Analysis of low and intermediate dose, room temperature irradiation of film on Si substrate

With the extreme changes after high dose radiation identified on the film grown on Si, the mechanisms for these changes need to be identified. Here, the low and intermediate dose room temperature radiation response is investigated and compared with elevated temperature thermal annealing. At a low fluence of 4.9 × 1013 cm−2 as shown in Supplementary Fig. 1, the CoCrCuFeNi film on the SiO2/Si substrate resembles the as-grown film without any noticeable changes; though as will be noted, there is a slight enrichment of Cu, Co, Ni, and Fe at the interface. Based on the SRIM evaluation in Fig. 3, the peak damage dose in the film is only about 0.4 dpa at this fluence. However, as the dose is increased ~2.4× to a fluence of 1.2 × 1014 cm−2 and a peak damage dose in the film of 1.0 dpa, an interaction between the film and Si substrate becomes readily apparent, as is shown in Fig. 6. It appears that Co, Cu, Fe, and Ni have diffused into the Si substrate, while Cr does not. The insertion of those four elements is not uniform as islands with varying concentration have formed, though each region appears to be particularly elevated in its Ni content and slightly lower in its Fe content, based on the point analysis captured in Table 2. There also is a small movement of Si atoms into the film based on the concentration in spot 2 compared to the reference film and farther away from the substrate (spot 1).

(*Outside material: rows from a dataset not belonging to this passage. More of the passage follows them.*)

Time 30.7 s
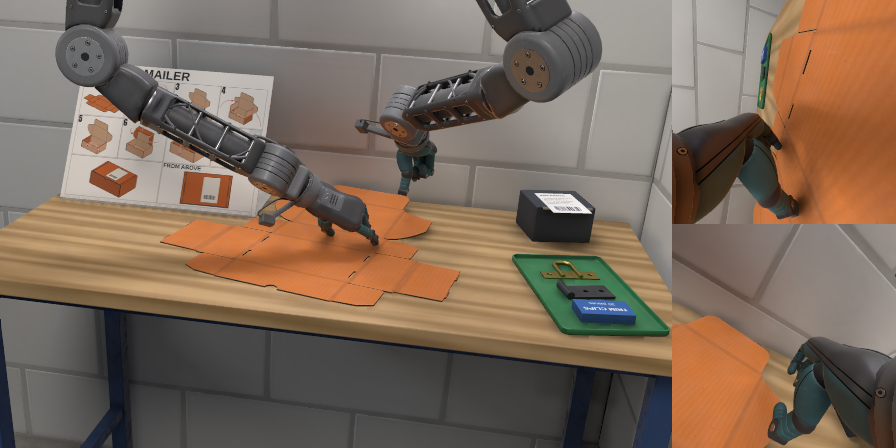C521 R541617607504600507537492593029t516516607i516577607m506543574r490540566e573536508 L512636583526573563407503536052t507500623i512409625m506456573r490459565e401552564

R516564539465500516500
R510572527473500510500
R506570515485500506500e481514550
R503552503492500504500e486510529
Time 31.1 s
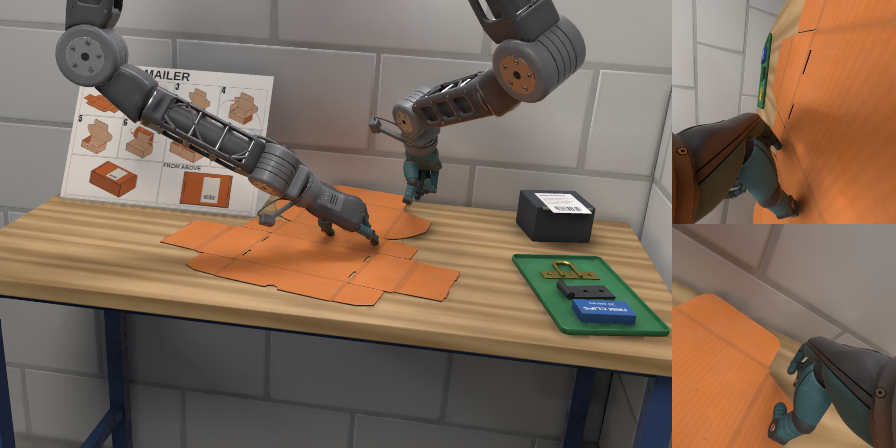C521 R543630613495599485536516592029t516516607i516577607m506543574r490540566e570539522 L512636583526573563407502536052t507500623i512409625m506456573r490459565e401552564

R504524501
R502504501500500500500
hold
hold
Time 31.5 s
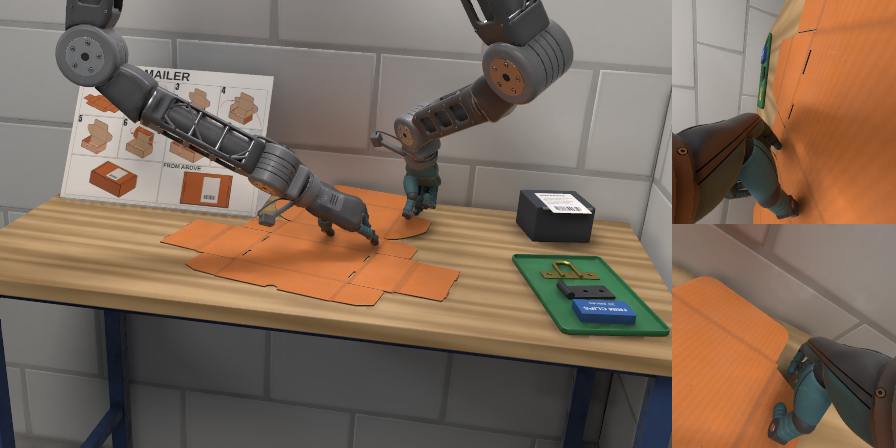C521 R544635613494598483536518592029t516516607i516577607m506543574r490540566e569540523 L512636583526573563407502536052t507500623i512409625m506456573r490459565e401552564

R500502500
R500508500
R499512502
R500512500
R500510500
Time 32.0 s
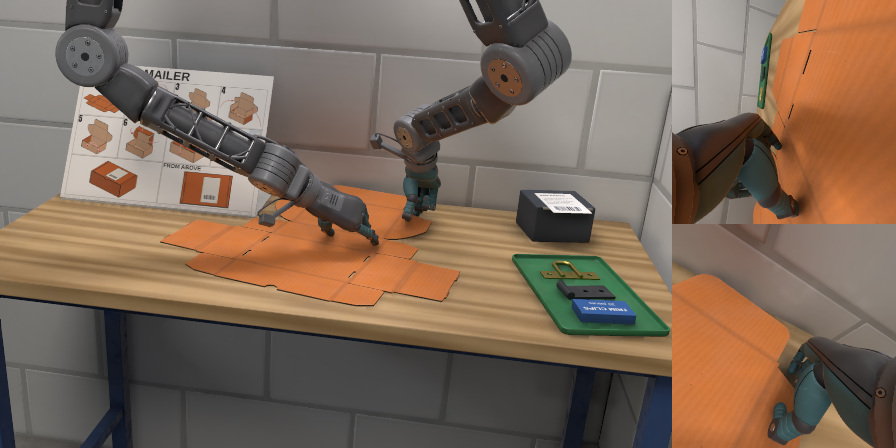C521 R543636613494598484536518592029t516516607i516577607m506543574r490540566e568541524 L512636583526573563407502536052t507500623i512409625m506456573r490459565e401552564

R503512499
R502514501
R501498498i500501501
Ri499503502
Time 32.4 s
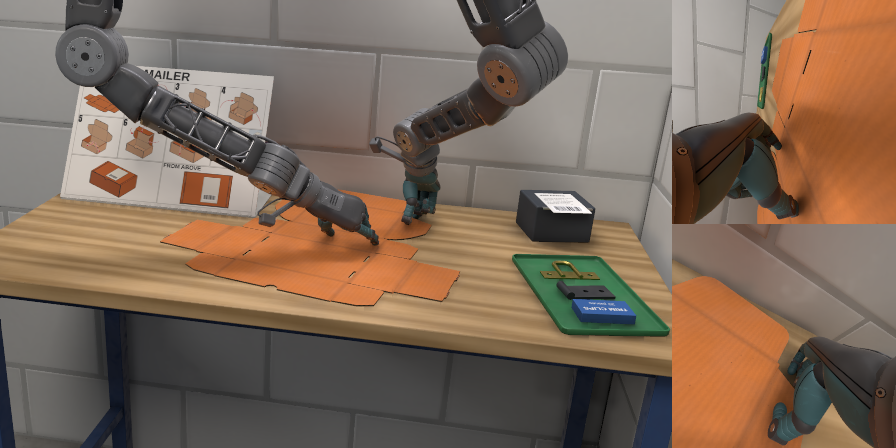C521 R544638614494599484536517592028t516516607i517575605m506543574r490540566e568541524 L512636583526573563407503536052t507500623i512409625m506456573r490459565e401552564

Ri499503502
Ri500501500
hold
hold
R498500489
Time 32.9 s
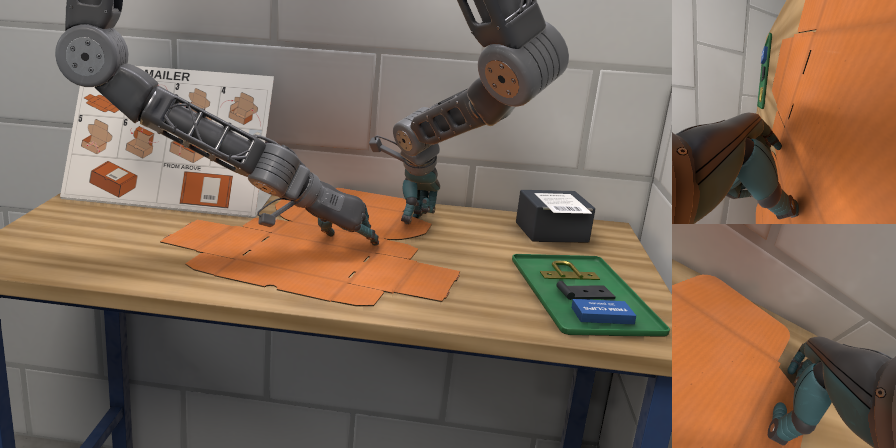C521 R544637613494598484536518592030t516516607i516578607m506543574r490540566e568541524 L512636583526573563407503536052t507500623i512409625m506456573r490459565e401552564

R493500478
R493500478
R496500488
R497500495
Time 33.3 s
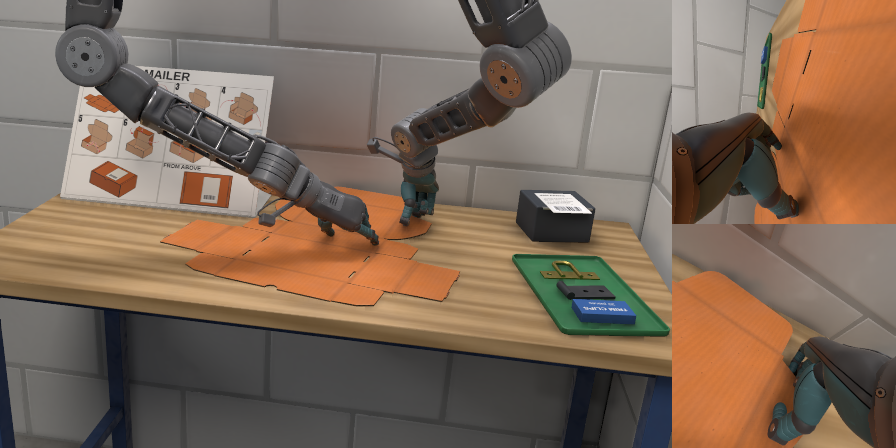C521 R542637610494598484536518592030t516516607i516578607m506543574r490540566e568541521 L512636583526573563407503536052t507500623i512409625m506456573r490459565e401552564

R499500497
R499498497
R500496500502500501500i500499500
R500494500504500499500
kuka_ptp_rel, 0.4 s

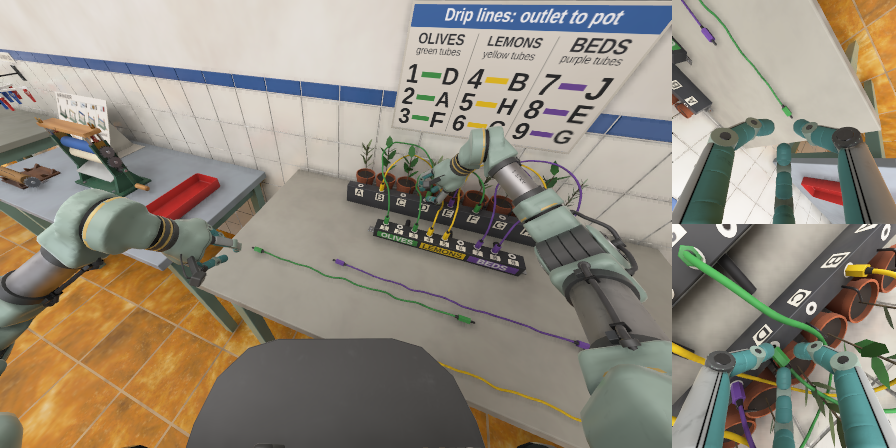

Fig. 6: The interface between the HEA film and Si substrate begins to noticeably evolve after low fluence Au-ion irradiation.
figure 6

a STEM-BF, LAADF, and HAADF images and EDS maps of the CoCrCuFeNi film grown on a Si substrate after room temperature 11.5 MeV Au-ion irradiation to a fluence of 1.2 × 1014 cm−2 (peak of ~1.0 dpa); HAADF has spots marked where EDS point analysis was taken—see Table 2. The scale bar length in all images is 20 nm. Concentration profile normal to the interface through b points 1–3 and c point 4.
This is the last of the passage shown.